Others had found the SUMO gene and protein before us, but the only people who had the chance to discover that it's a modifier were basically the people who happened to work on RanGAP. SUMO modification is removed by isopeptidases and is very unstable on most proteins. RanGAP is the one protein that remains modified by SUMO when you lyse cells in the absence of isopeptidase inhibitors. I don't know how many laboratories saw some strong, inexplicable band in a gel, but when they tried to catch these bands they were gone. Two other laboratories discovered SUMOylation around the same time as us, and they were both working on RanGAP, too.
SUMO MUSE
What roles does SUMO perform in cells?
The best analogy would be phosphorylation. Phosphorylation can either help to create a binding module that can be recognized by specialized protein domains, or it can block an interaction surface. In the same way, SUMO can add binding interfaces or remove them. There's also an example where SUMOylation leads to a conformational change of the modified protein. For a long time people assumed that SUMO protects proteins from ubiquitination, but that has turned out not to be true. It's really hard to predict what SUMO modification will do to a given protein without looking at every possibility.

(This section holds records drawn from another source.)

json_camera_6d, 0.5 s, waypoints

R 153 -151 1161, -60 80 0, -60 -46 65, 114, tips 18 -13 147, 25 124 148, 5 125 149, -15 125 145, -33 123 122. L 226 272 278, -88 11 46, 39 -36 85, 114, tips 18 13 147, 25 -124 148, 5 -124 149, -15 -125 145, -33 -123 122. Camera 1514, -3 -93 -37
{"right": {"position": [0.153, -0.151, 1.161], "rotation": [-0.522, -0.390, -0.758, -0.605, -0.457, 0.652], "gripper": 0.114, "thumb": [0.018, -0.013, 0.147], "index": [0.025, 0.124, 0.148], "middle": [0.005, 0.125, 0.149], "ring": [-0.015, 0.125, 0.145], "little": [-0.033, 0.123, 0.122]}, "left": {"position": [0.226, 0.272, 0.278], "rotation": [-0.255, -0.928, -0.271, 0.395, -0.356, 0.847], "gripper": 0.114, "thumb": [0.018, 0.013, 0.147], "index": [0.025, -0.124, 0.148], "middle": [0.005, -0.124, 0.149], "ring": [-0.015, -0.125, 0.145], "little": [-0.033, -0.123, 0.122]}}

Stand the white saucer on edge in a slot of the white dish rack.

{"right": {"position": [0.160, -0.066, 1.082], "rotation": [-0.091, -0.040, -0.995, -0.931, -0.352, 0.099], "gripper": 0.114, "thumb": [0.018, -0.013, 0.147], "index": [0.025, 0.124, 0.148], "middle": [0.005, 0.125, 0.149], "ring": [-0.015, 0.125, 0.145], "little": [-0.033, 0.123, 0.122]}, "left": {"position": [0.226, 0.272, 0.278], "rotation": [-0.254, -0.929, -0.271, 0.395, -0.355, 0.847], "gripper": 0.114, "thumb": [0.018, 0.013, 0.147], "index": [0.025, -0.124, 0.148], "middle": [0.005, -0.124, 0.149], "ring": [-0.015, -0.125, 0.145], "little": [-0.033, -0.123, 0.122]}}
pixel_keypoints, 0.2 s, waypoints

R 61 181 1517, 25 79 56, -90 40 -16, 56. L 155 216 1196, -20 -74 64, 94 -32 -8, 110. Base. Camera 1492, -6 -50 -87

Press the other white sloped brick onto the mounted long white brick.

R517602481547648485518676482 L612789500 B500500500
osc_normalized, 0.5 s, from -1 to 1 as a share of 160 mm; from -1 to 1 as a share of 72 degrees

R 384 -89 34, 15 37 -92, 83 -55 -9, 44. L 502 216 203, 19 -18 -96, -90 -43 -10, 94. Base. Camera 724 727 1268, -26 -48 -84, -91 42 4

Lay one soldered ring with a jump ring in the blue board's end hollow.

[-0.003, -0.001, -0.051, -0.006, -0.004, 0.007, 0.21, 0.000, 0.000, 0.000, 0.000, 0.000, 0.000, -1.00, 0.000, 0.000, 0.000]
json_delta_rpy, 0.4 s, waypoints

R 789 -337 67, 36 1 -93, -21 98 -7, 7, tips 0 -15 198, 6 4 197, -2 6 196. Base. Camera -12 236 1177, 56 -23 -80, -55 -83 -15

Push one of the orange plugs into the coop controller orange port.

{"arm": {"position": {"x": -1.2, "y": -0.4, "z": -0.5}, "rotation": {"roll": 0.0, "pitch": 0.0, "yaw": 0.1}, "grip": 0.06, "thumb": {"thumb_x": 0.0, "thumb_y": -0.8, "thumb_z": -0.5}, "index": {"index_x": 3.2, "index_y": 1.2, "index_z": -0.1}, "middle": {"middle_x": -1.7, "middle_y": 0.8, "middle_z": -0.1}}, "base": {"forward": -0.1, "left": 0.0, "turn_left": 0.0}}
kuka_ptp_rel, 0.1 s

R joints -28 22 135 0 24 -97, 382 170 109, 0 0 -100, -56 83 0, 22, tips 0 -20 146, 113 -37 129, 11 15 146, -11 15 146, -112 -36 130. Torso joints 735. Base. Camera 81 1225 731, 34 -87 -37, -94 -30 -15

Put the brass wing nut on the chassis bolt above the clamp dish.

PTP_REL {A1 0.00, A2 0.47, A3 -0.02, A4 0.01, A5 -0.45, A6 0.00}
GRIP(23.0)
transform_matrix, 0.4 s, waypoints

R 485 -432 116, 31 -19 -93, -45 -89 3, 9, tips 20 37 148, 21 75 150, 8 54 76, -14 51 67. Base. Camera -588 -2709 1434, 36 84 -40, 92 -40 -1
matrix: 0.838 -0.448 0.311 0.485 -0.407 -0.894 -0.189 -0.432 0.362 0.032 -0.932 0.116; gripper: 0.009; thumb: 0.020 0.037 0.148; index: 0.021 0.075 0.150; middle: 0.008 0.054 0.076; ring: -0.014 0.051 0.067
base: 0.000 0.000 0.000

Where are you headed with SUMO now?
We are still very interested in basic mechanisms. We are spending a lot of time characterizing a SUMO E3 ligase called RanBP2, which is a nuclear pore complex protein that binds to SUMOylated RanGAP. This is a fascinating project because it has linked SUMOylation to the nuclear pore, to nuclear transport and the RanGTPase cycle. But I'm convinced that there are more enzymes that regulate SUMOylation—either positively by being E3 ligases or negatively by being isopeptidases—that have yet to be identified. So we are looking for additional enzymes. Related to that, we have another project that personally I find very interesting, on the regulation of SUMOylation by reactive oxygen species. All kinds of stresses—like heat shock, or oxidative stress—lead to global changes in SUMOylation. We think this is because SUMOylation might serve to integrate and coordinate many different processes simultaneously in response to stress. This might be coordinated at the level of SUMO regulatory enzymes.
One of the great things about working on SUMO is that it takes you into all corners of the cell. This makes going to meetings a lot of fun, and also makes it easy to give postdocs a project that they can develop into their own independent research direction.